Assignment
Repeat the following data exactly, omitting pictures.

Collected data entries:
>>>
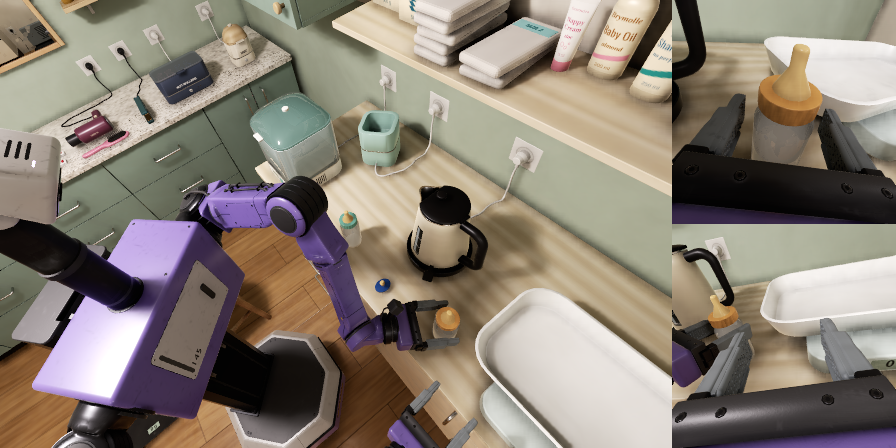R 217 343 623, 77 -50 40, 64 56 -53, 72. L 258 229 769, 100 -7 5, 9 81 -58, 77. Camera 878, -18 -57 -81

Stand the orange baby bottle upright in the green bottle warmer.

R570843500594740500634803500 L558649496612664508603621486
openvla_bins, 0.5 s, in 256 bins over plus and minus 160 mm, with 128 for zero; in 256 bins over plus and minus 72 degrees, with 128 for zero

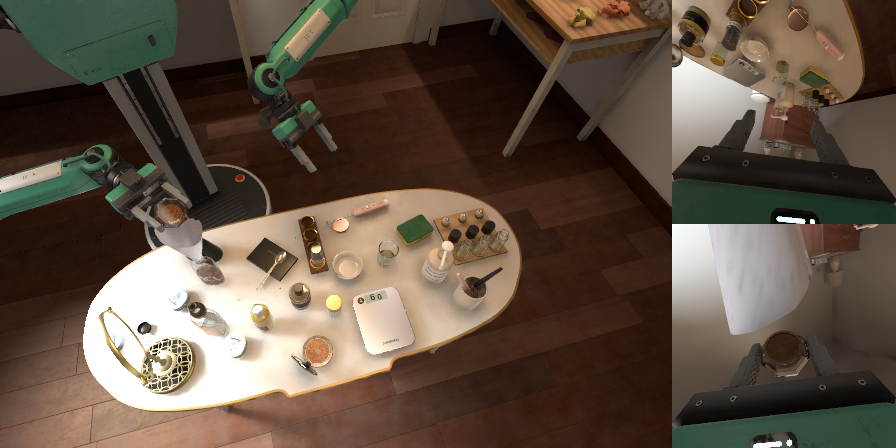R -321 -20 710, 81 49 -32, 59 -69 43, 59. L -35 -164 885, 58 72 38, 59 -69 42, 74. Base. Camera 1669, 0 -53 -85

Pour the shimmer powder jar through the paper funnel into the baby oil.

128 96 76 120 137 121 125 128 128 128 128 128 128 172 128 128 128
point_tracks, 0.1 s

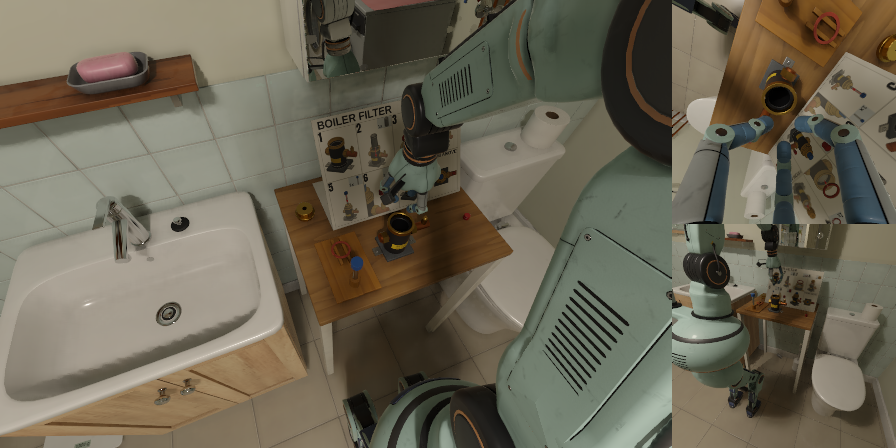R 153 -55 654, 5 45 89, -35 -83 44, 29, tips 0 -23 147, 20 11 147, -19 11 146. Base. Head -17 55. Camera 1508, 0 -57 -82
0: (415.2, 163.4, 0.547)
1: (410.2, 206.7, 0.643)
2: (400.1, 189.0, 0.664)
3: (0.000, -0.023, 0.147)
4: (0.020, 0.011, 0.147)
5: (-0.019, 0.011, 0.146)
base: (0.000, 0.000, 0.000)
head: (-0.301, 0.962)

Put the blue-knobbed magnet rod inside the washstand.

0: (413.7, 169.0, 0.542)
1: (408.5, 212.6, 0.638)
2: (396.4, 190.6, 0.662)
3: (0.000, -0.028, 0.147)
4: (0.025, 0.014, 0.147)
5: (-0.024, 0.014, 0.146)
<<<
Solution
R 217 343 623, 77 -50 40, 64 56 -53, 72. L 258 229 769, 100 -7 5, 9 81 -58, 77. Camera 878, -18 -57 -81

Stand the orange baby bottle upright in the green bottle warmer.

R570843500594740500634803500 L558649496612664508603621486
openvla_bins, 0.5 s, in 256 bins over plus and minus 160 mm, with 128 for zero; in 256 bins over plus and minus 72 degrees, with 128 for zero

R -321 -20 710, 81 49 -32, 59 -69 43, 59. L -35 -164 885, 58 72 38, 59 -69 42, 74. Base. Camera 1669, 0 -53 -85

Pour the shimmer powder jar through the paper funnel into the baby oil.

128 96 76 120 137 121 125 128 128 128 128 128 128 172 128 128 128
point_tracks, 0.1 s

R 153 -55 654, 5 45 89, -35 -83 44, 29, tips 0 -23 147, 20 11 147, -19 11 146. Base. Head -17 55. Camera 1508, 0 -57 -82
0: (415.2, 163.4, 0.547)
1: (410.2, 206.7, 0.643)
2: (400.1, 189.0, 0.664)
3: (0.000, -0.023, 0.147)
4: (0.020, 0.011, 0.147)
5: (-0.019, 0.011, 0.146)
base: (0.000, 0.000, 0.000)
head: (-0.301, 0.962)

Put the blue-knobbed magnet rod inside the washstand.

0: (413.7, 169.0, 0.542)
1: (408.5, 212.6, 0.638)
2: (396.4, 190.6, 0.662)
3: (0.000, -0.028, 0.147)
4: (0.025, 0.014, 0.147)
5: (-0.024, 0.014, 0.146)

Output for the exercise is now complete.